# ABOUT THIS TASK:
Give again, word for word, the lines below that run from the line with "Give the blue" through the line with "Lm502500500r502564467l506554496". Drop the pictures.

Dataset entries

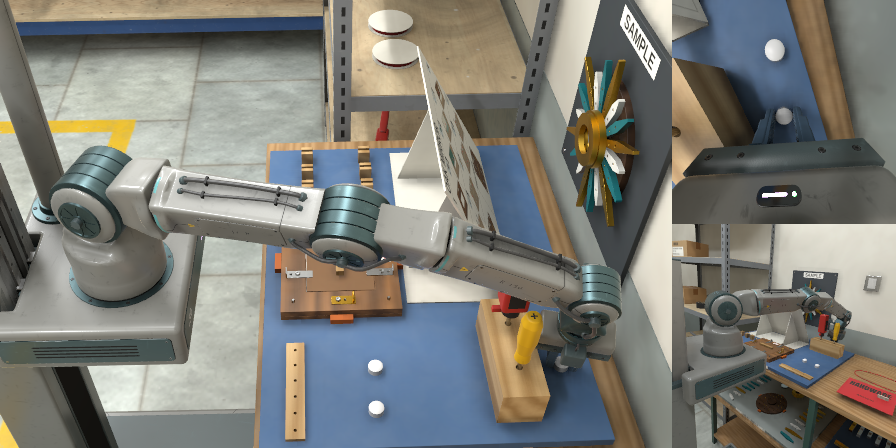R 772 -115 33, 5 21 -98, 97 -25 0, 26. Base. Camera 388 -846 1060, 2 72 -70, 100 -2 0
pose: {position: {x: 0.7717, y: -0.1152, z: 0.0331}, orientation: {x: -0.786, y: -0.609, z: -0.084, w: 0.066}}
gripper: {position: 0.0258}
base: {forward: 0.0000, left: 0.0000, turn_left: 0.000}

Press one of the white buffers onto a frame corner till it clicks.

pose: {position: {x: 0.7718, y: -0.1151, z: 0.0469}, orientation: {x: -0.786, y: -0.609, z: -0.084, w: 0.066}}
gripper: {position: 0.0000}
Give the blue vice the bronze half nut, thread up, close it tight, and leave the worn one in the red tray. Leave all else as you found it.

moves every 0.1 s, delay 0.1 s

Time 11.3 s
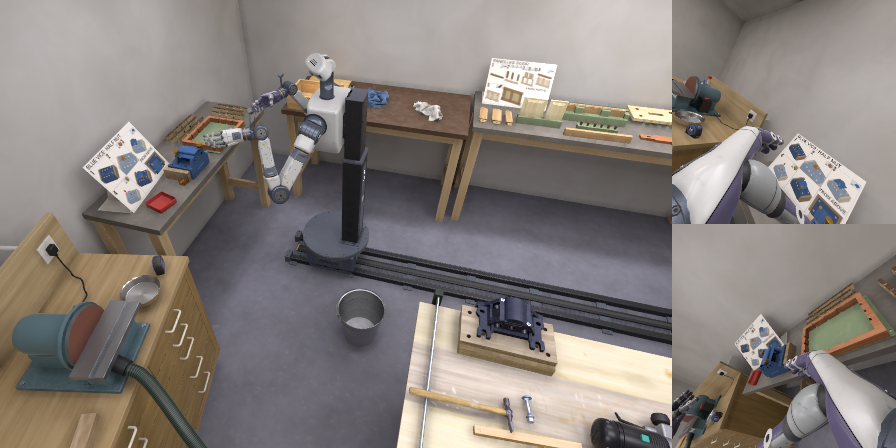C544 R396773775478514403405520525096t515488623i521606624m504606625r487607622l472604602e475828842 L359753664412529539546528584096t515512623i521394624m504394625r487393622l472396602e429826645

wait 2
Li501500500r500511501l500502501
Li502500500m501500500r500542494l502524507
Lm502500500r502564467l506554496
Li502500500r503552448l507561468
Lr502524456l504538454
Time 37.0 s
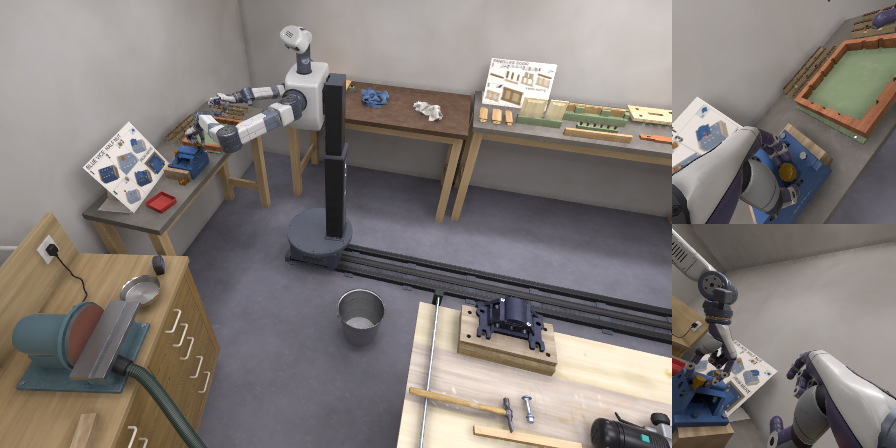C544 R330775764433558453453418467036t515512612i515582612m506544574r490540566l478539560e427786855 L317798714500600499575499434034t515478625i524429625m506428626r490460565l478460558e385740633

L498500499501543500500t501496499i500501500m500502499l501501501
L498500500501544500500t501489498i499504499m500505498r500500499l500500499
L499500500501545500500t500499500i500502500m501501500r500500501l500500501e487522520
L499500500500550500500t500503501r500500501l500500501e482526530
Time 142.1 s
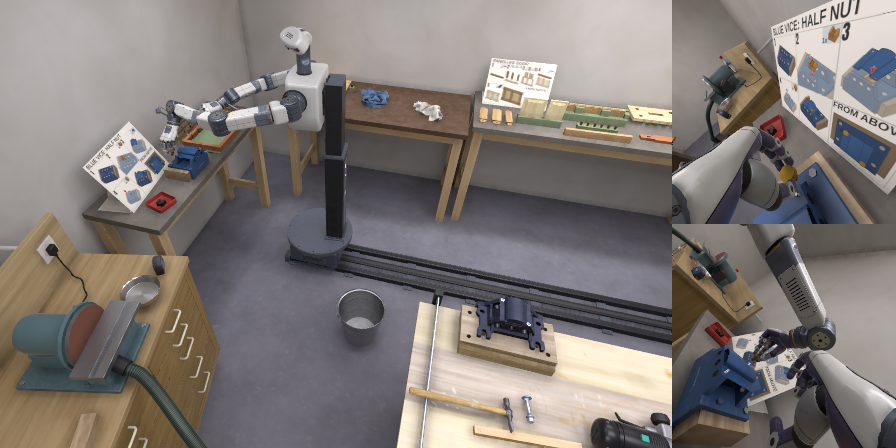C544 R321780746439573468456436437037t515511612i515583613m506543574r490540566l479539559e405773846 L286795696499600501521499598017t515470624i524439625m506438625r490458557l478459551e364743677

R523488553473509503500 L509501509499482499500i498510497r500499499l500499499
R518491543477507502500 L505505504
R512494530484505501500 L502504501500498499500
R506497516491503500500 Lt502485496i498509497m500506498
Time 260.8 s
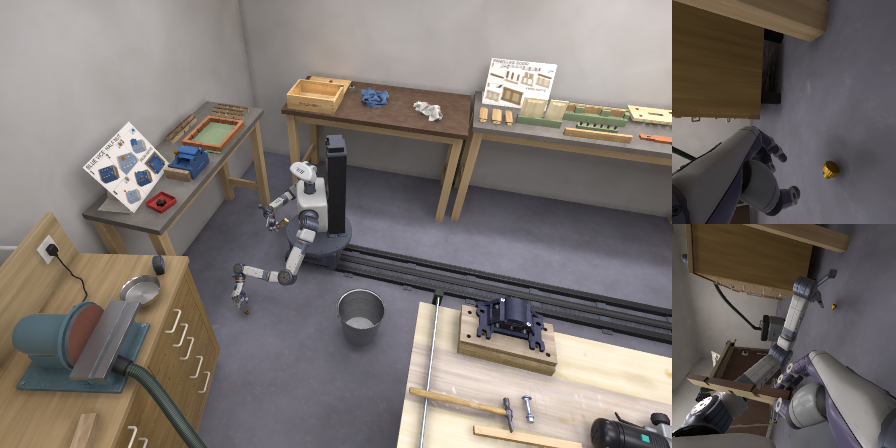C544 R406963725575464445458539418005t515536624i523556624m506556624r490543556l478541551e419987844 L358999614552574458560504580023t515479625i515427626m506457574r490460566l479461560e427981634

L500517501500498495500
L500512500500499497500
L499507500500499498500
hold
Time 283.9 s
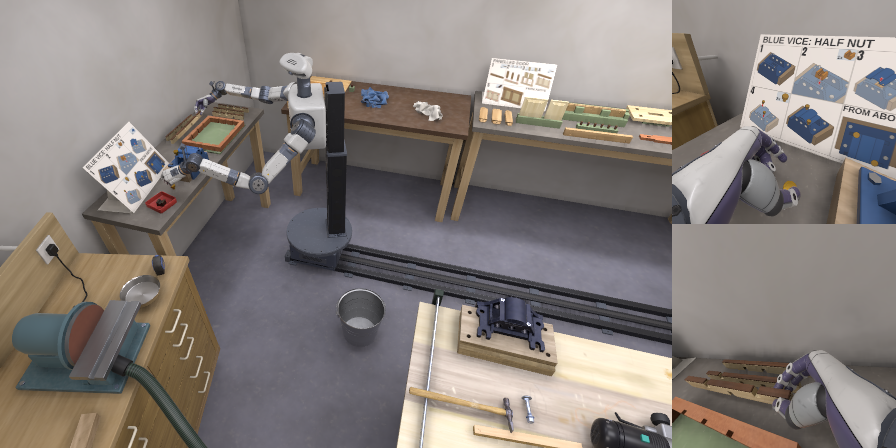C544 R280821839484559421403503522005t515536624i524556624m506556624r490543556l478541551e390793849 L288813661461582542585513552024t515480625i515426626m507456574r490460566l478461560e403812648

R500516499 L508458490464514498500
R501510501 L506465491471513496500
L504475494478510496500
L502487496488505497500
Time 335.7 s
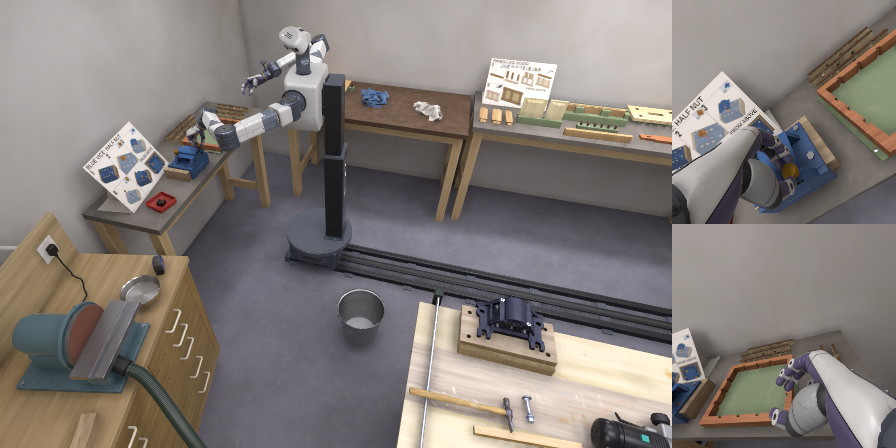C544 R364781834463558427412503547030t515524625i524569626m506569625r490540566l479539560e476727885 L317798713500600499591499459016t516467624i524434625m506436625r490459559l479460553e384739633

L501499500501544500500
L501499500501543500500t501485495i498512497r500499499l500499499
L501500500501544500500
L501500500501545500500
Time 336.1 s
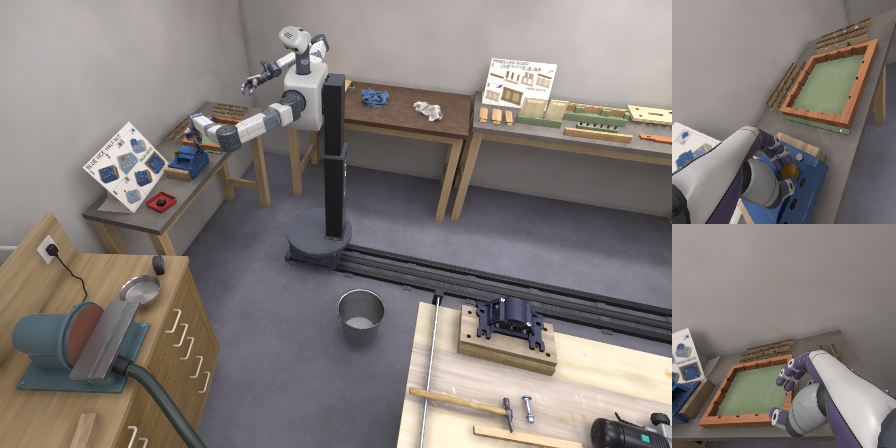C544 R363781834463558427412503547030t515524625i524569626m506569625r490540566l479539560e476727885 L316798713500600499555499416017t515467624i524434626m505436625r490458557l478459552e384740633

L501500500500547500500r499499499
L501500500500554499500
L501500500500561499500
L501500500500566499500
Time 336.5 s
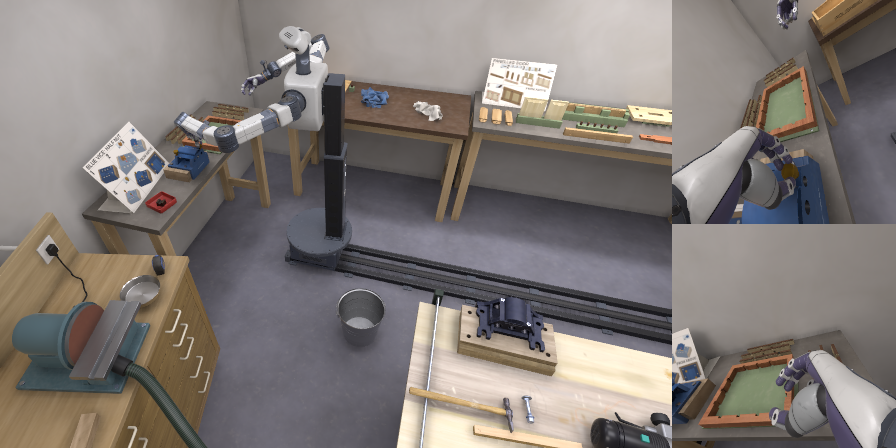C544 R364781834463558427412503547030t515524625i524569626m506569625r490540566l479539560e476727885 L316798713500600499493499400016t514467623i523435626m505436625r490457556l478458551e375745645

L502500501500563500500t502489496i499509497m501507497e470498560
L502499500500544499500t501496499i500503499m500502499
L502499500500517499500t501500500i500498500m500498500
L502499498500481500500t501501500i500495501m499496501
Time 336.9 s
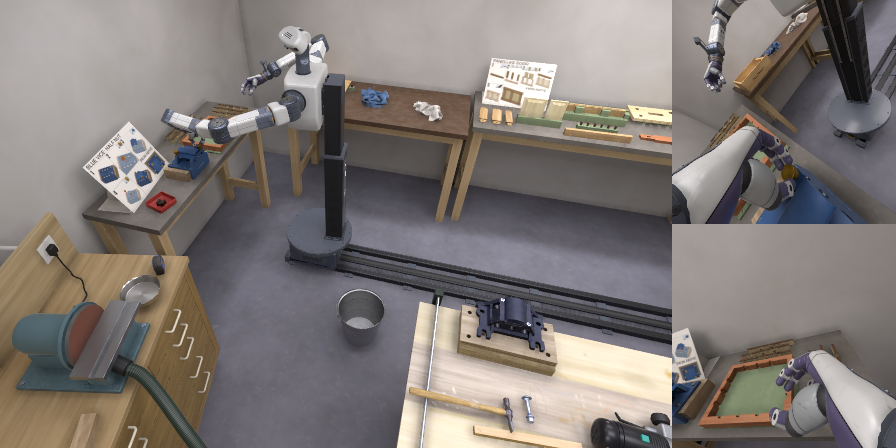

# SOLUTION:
Give the blue vice the bronze half nut, thread up, close it tight, and leave the worn one in the red tray. Leave all else as you found it.

moves every 0.1 s, delay 0.1 s

Time 11.3 s
C544 R396773775478514403405520525096t515488623i521606624m504606625r487607622l472604602e475828842 L359753664412529539546528584096t515512623i521394624m504394625r487393622l472396602e429826645

wait 2
Li501500500r500511501l500502501
Li502500500m501500500r500542494l502524507
Lm502500500r502564467l506554496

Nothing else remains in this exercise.